California legislators have recently introduced a bill, AB 1270, that would amend the False Claims Act (Act) to strike the tax bar. As introduced, the bill would amend the existing false claims statute in the state of California to expressly authorize tax-related false claims actions against a person whose reported taxable income, net income, or sales totaled $500,000 or more in to which the claim pertained, and the damages pleaded in the action total $200,000 or more. Also, “[t]he bill would authorize the Attorney General or the prosecuting authority, but not the qui tam plaintiff, to obtain otherwise confidential records relating to taxes, fees, or other obligations under the Revenue and Taxation Code. The bill would prohibit the disclosure of federal tax information to the Attorney General or the prosecuting authority without authorization from the Internal Revenue Service.”

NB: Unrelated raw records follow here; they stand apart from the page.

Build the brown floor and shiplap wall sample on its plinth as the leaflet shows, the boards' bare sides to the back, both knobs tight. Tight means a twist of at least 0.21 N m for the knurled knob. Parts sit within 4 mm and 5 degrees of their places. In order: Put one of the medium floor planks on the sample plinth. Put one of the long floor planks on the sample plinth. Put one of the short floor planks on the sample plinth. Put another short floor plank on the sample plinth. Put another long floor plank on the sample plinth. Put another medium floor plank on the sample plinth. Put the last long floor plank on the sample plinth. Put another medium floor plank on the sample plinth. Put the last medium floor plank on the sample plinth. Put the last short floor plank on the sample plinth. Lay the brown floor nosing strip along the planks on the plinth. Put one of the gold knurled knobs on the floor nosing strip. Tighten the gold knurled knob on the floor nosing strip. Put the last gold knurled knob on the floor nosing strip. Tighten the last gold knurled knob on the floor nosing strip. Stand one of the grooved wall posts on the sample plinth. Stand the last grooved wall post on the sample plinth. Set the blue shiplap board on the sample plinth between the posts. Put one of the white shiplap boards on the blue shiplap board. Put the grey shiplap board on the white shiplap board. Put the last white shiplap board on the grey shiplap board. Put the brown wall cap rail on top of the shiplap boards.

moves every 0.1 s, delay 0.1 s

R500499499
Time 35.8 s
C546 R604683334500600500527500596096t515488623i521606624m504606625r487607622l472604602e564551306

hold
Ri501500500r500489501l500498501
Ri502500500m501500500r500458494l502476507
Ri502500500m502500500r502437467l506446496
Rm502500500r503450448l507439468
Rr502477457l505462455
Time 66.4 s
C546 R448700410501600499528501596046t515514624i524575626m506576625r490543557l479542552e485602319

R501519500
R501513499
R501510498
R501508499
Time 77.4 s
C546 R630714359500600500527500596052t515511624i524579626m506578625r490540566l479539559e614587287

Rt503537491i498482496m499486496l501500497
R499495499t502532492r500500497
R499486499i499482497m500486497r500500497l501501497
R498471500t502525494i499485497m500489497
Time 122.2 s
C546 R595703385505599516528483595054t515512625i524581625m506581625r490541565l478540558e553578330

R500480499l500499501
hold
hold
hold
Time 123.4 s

Under current California law, those making false or fraudulent claims to state or local governments can be liable to the state or locality for treble damages, including consequential damages, attorneys’ fees and a civil penalty of between $5,500 and $11,000 for each violation. The False Claims Act does not apply to claims made under the Revenue and Taxation Code.

In addition to repealing the exception for false claims made under the Revenue and Taxation code, the bill would expand the definition of “prosecuting authority” to include “counsel retained by a political subdivision to act on its behalf.” This opens a wide door to the use of contingent fee “bounty hunters” by localities for the prosecution of false tax claims.  The bill makes no provision for review of the allegedly false tax claims by any of the governmental agencies charged with interpretation of the Revenue and Tax Code, such as the Franchise Tax Board or the California Department of Tax and Fee Administration.

As we have seen in jurisdictions like New York and Illinois, opening the door to tax-related false claims can lead to significant headaches for taxpayers and usurp the authority of the state tax agency by involving profit-motivated private parties and the state Attorney General in tax enforcement decisions. Allowing private parties to intervene in the administration, interpretation or enforcement of the tax law commandeers the authority of the tax agency, compounded by the use by local governments of contingent-fee outside attorneys, creates uncertainty and can result in inequitable tax treatment. While many other problems exist with application of false claims to tax matters, those issues are beyond the scope of this blog.